2
votes

I notice that every time I rebuild my InstallShield project the file PROJECT_ASSISTANT\Interm\ISSetup.dll is updated. As described in the documentation, it executes InstallScript custom actions.

I always deliver a single exe PROJECT_ASSISTANT\SINGLE_EXE_IMAGE\DiskImages\DISK1\Setup.exe to my customers, and the installation runs smoothly without this ISSetup.dll.

So is this ISSetup.dll packed into the single setup.exe somehow? If not, how the Installscripts are executed on client machine?

I would like to tell you the project type (be a Basic MSI, InstallScript, or InstallScript MSI), but since I build my project from command-line (InstallShield 2012 SpringSP1 SAB) and am not able to open the project in GUI mode to view the properties pane, I don't know how to get this information from an .ism (XML format) file.

2

2 Answers

3
votes

I forget the exact mechanics of where the file is included in each project type that may use it (sometimes it's directly in setup.exe, sometimes it's indirect).
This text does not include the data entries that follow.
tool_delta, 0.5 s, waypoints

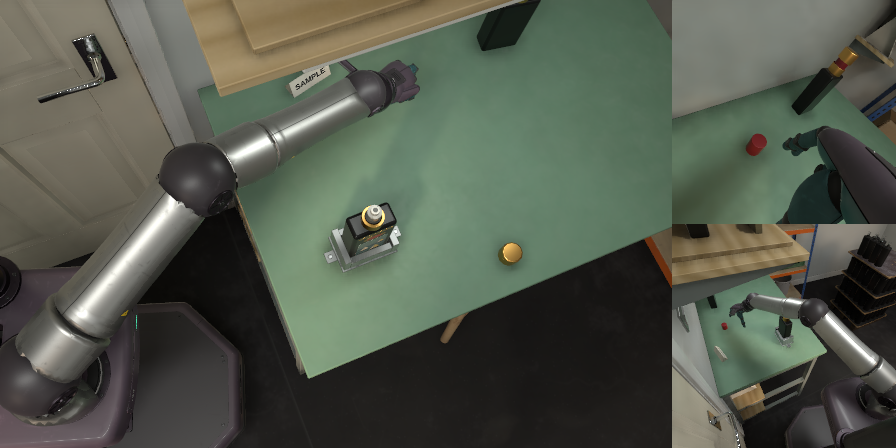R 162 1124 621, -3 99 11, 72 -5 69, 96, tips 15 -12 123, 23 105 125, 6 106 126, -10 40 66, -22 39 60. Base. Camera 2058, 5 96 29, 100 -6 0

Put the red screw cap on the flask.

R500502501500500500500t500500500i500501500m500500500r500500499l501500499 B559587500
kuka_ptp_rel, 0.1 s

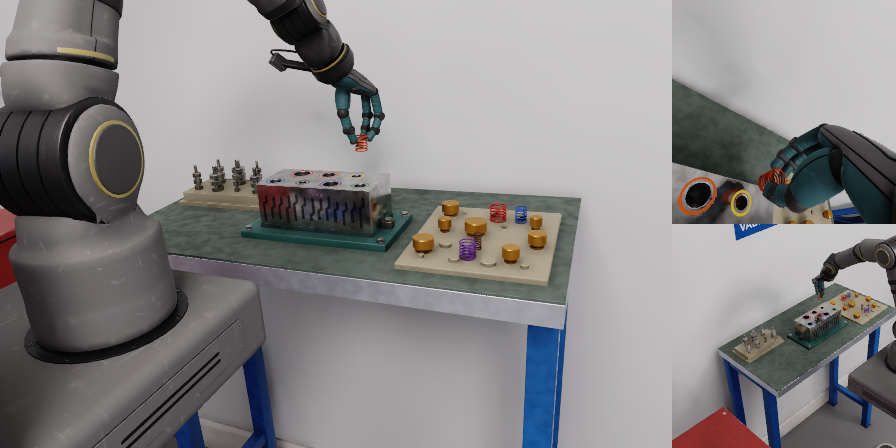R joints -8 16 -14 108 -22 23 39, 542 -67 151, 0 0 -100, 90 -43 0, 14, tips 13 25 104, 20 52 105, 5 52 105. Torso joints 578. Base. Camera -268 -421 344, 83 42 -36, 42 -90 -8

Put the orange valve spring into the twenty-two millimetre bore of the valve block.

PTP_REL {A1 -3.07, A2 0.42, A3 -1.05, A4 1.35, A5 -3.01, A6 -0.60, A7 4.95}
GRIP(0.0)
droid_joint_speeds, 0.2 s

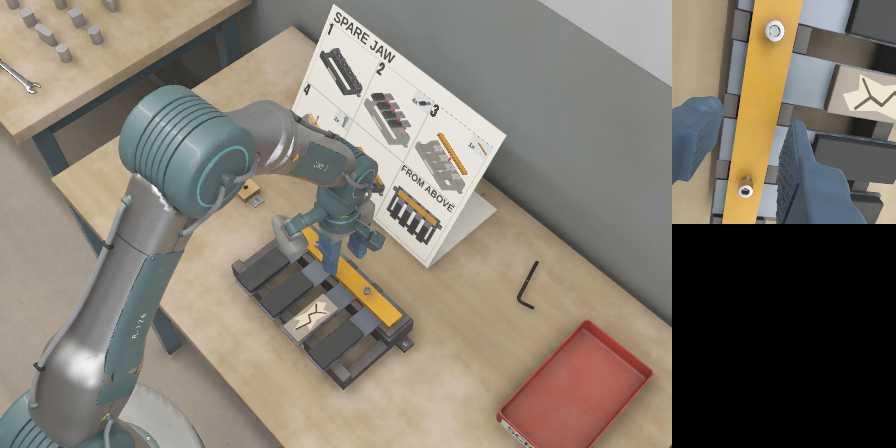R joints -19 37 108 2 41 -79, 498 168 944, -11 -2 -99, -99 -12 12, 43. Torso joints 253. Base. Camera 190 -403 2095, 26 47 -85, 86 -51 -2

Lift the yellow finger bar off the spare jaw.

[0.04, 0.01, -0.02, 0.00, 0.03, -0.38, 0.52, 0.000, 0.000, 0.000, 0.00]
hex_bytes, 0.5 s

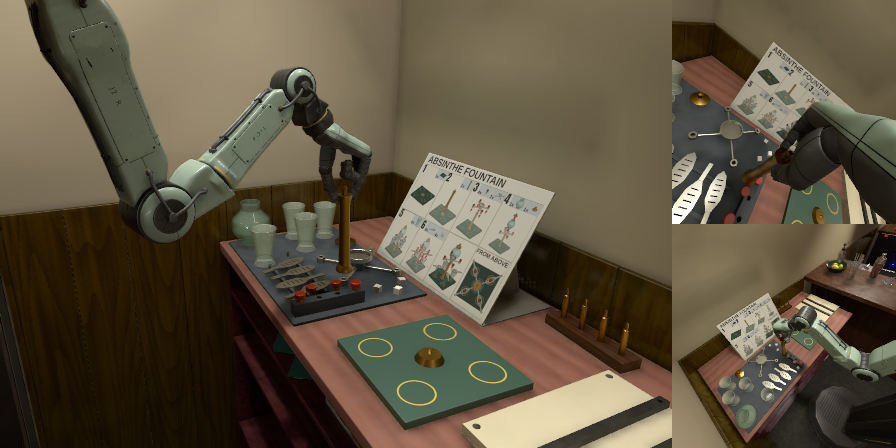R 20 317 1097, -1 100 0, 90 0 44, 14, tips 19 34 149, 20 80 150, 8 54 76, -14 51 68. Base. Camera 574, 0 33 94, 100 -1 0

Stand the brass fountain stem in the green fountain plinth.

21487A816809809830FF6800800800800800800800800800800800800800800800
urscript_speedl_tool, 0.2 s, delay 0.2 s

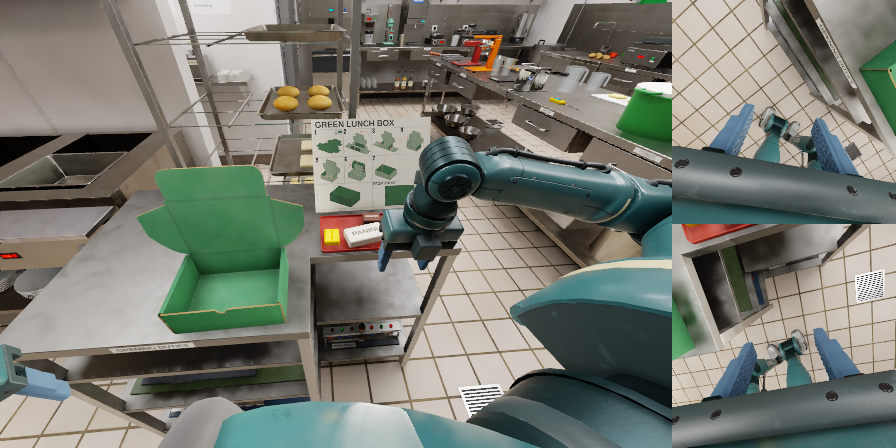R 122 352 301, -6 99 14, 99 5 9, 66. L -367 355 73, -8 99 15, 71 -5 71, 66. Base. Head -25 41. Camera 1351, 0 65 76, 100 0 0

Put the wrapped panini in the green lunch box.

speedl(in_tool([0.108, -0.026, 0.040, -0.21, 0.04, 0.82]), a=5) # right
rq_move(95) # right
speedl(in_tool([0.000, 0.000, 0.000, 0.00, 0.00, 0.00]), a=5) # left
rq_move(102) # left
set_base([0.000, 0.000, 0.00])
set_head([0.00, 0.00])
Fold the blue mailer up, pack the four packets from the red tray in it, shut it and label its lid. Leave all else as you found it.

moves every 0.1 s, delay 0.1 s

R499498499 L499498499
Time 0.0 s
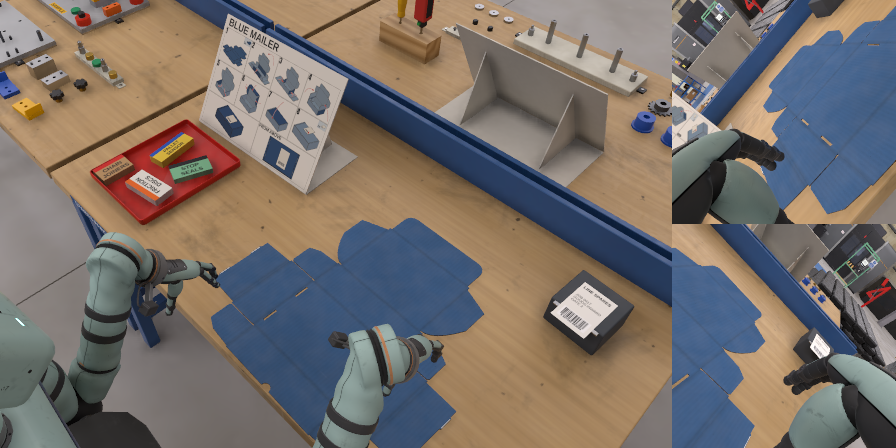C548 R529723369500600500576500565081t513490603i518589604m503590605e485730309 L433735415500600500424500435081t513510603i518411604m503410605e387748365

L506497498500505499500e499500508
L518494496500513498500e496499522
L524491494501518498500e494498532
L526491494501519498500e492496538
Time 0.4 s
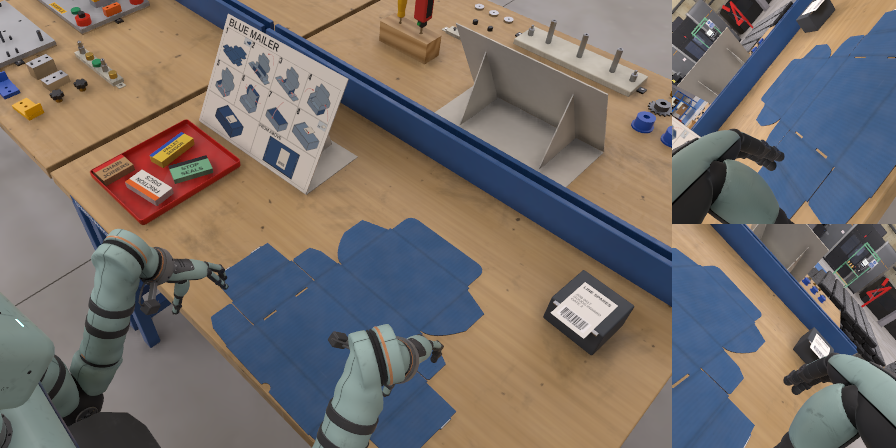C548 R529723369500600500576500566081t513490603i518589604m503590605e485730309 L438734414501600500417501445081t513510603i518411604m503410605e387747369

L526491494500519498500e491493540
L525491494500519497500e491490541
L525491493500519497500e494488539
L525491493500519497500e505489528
Regardless, ISSetup.dll is always the compiled InstallScript engine (the C++ part), and often has the compiled setup.inx (InstallScript part) "streamed" onto it. Something (perhaps setup.exe, perhaps a Windows Installer custom action) calls into it to run InstallScript code that we provided, or that you wrote.

So the short answer to the original question is: yes.

To answer the unasked questions, the Interm folder is an intermediate folder used for staging some of the files that get built into setup.exe or into the .msi file, and ISSetup.dll definitely receives updated compiled script code for each build of a Basic MSI or InstallScript MSI that includes custom actions.

2
votes

I believe the ISSetup.dll is compiled into the MSI's binary table and extracted as part of the launching of the msi via msiexec.exe - at least for Basic MSI files.

The setup.exe wrapper probably contains the whole ISSetup.dll - perhaps statically linked or embedded somehow. Michael Uhrman (Installshield developer) will probably comment if he sees this question.


UPDATE:

I found a version of this ISSetup.dll file, see a screen shot from Dependency Walker below. In addition to the exported functions seen, there are also COM register and unregister methods exported (DllRegisterServer, DllUnregisterServer, DllCanUnloadNow, DllGetClassObject). The f-functions must be the various Installscript functions. The first 5 functions must be related to Installscript MSI.